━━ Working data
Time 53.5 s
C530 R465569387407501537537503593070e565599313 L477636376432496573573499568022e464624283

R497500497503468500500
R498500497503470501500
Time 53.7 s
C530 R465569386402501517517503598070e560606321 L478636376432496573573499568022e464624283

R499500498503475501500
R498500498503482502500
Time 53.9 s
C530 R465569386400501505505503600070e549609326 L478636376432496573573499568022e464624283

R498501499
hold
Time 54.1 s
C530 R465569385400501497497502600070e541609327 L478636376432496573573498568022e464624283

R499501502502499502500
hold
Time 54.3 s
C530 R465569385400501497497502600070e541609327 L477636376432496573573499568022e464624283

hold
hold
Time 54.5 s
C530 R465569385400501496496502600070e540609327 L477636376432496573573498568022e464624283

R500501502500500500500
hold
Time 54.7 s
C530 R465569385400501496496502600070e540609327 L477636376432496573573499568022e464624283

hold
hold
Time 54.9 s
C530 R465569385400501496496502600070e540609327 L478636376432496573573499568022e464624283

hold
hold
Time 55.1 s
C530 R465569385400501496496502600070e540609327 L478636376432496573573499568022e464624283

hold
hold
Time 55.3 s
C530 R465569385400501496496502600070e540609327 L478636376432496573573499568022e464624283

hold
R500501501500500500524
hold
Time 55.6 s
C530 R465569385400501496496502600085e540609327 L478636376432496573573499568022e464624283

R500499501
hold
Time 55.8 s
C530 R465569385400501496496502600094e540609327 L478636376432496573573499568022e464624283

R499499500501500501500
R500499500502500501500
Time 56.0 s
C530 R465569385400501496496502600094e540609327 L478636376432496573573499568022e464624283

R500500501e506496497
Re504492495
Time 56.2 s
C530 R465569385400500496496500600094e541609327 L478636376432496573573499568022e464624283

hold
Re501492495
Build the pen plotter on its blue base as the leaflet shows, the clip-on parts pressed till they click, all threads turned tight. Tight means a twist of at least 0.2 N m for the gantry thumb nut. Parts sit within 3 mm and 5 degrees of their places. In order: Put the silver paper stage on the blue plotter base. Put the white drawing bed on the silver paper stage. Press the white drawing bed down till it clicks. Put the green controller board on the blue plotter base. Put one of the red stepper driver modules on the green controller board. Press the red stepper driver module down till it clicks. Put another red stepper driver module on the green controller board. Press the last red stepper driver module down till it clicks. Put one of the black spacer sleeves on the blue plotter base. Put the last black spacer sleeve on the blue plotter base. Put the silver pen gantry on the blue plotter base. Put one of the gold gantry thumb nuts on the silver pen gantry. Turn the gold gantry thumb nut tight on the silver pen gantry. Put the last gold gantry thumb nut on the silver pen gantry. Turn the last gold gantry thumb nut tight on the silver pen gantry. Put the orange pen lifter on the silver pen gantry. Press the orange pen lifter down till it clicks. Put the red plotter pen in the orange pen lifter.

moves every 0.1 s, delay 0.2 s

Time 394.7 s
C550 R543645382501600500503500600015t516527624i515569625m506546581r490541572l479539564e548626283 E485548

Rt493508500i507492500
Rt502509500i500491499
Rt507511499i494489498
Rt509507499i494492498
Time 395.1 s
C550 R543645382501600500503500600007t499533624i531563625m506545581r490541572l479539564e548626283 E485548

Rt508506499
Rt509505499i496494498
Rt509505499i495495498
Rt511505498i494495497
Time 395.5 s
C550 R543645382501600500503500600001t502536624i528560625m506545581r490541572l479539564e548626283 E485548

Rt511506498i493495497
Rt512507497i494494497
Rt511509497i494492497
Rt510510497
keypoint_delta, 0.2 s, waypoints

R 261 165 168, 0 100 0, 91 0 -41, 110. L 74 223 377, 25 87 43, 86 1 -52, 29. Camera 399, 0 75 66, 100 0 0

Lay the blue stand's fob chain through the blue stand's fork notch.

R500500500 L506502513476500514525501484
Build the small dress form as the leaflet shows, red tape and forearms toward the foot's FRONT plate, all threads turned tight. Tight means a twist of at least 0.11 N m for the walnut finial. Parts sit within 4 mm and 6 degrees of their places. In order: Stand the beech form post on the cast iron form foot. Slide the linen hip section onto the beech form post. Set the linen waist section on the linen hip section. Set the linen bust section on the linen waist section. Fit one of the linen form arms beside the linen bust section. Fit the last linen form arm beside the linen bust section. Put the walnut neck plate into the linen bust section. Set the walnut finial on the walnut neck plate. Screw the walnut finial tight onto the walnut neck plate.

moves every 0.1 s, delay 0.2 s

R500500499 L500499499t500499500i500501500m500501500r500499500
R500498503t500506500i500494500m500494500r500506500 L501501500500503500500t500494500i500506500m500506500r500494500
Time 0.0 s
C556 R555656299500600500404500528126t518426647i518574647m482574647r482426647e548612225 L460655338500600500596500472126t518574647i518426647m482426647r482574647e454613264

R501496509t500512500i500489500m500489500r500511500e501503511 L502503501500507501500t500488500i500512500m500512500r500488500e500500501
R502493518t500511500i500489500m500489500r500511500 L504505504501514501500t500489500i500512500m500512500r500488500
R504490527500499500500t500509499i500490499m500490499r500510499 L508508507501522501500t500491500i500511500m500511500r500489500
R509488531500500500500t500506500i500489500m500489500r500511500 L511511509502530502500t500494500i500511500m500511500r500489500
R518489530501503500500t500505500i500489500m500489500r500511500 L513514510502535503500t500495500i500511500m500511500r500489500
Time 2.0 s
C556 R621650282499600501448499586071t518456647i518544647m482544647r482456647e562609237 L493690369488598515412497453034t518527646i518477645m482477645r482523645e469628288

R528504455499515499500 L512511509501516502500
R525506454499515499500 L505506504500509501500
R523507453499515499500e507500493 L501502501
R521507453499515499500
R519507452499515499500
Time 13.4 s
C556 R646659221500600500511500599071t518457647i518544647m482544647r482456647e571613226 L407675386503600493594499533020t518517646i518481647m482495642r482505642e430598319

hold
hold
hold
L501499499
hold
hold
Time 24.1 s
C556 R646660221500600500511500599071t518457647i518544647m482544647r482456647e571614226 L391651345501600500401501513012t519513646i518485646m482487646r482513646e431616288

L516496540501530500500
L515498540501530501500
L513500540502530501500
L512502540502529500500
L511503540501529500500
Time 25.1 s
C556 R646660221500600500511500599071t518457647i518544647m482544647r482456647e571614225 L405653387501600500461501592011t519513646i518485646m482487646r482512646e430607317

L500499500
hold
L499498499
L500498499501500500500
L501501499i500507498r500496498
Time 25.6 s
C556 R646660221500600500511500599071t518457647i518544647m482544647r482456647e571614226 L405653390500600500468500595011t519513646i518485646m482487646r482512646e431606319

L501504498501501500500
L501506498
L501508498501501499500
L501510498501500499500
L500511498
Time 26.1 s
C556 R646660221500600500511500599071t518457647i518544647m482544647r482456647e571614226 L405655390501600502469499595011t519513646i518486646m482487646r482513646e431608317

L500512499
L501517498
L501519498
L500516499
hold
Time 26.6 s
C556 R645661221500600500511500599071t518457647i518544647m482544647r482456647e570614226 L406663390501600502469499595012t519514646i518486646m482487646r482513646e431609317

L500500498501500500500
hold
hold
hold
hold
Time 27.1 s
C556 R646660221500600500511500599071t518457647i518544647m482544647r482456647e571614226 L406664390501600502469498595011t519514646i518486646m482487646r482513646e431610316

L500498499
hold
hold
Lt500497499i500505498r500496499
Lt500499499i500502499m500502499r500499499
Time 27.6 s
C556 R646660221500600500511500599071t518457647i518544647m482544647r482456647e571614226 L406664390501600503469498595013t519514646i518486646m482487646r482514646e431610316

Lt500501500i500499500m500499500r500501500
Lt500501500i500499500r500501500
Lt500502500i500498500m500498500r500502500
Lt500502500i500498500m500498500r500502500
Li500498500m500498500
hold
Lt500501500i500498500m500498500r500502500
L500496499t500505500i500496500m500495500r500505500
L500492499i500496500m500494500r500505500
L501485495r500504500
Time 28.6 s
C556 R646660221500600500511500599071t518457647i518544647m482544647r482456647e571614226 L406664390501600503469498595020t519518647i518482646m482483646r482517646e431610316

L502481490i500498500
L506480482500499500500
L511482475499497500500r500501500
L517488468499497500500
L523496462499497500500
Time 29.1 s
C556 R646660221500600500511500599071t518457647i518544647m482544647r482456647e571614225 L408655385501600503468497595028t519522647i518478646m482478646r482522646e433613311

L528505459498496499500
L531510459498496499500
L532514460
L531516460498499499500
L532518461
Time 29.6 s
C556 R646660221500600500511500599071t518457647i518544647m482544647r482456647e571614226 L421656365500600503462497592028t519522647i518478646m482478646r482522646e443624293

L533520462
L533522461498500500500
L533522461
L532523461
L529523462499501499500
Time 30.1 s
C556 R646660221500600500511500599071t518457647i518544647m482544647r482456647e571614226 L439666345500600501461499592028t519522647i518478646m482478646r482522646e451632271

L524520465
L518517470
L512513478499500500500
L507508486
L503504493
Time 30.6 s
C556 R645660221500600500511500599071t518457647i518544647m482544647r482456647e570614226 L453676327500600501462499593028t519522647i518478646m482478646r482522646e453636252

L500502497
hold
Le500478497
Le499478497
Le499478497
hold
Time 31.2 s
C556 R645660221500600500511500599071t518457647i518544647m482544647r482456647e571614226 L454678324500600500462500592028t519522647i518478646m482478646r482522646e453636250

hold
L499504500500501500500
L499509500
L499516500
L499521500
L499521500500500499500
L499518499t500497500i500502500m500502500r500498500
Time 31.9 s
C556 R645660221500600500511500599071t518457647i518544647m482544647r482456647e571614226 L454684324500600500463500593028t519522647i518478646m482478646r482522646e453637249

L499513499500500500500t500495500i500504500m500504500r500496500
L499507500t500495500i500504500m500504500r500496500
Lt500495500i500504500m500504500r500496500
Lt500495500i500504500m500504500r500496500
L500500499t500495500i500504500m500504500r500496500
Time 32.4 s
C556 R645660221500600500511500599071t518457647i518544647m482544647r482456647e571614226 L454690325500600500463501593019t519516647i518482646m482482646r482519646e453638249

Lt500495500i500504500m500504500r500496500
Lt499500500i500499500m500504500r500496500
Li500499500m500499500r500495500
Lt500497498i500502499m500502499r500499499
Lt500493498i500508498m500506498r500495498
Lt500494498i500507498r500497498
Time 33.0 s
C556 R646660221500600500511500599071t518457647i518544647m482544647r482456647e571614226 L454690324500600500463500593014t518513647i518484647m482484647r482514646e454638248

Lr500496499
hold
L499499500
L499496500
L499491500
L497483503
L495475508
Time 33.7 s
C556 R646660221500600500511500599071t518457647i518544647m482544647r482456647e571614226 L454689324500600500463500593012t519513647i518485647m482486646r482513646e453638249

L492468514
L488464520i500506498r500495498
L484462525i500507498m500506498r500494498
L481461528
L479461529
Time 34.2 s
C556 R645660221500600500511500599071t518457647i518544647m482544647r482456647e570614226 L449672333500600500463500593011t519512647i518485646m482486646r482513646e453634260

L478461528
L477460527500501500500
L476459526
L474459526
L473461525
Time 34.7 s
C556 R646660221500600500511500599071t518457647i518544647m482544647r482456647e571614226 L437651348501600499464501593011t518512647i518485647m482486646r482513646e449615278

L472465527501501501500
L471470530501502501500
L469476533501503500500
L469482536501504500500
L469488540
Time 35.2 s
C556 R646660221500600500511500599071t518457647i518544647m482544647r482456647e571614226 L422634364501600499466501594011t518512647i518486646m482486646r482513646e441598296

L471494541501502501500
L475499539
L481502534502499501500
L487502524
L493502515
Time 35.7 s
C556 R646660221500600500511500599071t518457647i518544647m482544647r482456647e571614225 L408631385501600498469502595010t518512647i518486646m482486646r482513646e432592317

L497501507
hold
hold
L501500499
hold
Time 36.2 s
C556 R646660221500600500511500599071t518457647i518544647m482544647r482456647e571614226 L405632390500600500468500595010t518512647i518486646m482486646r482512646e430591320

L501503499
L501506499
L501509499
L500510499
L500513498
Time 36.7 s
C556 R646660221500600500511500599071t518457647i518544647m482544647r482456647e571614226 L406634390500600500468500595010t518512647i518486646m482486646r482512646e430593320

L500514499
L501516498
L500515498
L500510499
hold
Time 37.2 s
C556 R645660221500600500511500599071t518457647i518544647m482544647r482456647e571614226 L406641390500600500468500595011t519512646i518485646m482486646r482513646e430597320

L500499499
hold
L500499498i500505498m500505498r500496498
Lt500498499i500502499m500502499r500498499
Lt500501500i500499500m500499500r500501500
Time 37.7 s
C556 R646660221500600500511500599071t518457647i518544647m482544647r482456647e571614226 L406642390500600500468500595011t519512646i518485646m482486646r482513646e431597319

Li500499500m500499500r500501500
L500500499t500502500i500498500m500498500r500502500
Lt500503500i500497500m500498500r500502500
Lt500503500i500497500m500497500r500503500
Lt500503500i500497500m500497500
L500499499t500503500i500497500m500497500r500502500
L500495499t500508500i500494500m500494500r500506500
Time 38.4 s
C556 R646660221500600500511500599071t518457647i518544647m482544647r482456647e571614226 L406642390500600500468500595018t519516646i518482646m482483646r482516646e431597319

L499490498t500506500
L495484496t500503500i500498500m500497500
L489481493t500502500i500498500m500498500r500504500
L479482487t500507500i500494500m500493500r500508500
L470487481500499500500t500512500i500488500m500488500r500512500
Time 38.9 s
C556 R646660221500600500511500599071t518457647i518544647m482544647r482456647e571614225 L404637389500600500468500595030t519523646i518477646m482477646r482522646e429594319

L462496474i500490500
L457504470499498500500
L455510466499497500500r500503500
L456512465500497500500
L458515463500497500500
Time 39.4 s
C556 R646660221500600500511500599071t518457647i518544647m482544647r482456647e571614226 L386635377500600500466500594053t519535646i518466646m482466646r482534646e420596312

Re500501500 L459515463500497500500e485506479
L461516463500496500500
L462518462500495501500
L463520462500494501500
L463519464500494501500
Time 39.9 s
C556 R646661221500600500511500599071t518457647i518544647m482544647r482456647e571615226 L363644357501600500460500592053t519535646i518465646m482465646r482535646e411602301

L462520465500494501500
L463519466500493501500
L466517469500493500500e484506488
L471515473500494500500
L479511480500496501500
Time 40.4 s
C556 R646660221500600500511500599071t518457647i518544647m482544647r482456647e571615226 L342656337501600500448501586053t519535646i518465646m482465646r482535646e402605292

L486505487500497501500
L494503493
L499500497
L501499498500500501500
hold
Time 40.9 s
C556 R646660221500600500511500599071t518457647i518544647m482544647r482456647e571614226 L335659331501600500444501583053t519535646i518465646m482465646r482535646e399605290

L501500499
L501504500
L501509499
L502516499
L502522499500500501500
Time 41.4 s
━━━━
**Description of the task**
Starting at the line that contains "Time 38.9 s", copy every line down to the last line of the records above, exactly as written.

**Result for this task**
Time 38.9 s
C556 R646660221500600500511500599071t518457647i518544647m482544647r482456647e571614225 L404637389500600500468500595030t519523646i518477646m482477646r482522646e429594319

L462496474i500490500
L457504470499498500500
L455510466499497500500r500503500
L456512465500497500500
L458515463500497500500
Time 39.4 s
C556 R646660221500600500511500599071t518457647i518544647m482544647r482456647e571614226 L386635377500600500466500594053t519535646i518466646m482466646r482534646e420596312

Re500501500 L459515463500497500500e485506479
L461516463500496500500
L462518462500495501500
L463520462500494501500
L463519464500494501500
Time 39.9 s
C556 R646661221500600500511500599071t518457647i518544647m482544647r482456647e571615226 L363644357501600500460500592053t519535646i518465646m482465646r482535646e411602301

L462520465500494501500
L463519466500493501500
L466517469500493500500e484506488
L471515473500494500500
L479511480500496501500
Time 40.4 s
C556 R646660221500600500511500599071t518457647i518544647m482544647r482456647e571615226 L342656337501600500448501586053t519535646i518465646m482465646r482535646e402605292

L486505487500497501500
L494503493
L499500497
L501499498500500501500
hold
Time 40.9 s
C556 R646660221500600500511500599071t518457647i518544647m482544647r482456647e571614226 L335659331501600500444501583053t519535646i518465646m482465646r482535646e399605290

L501500499
L501504500
L501509499
L502516499
L502522499500500501500
Time 41.4 s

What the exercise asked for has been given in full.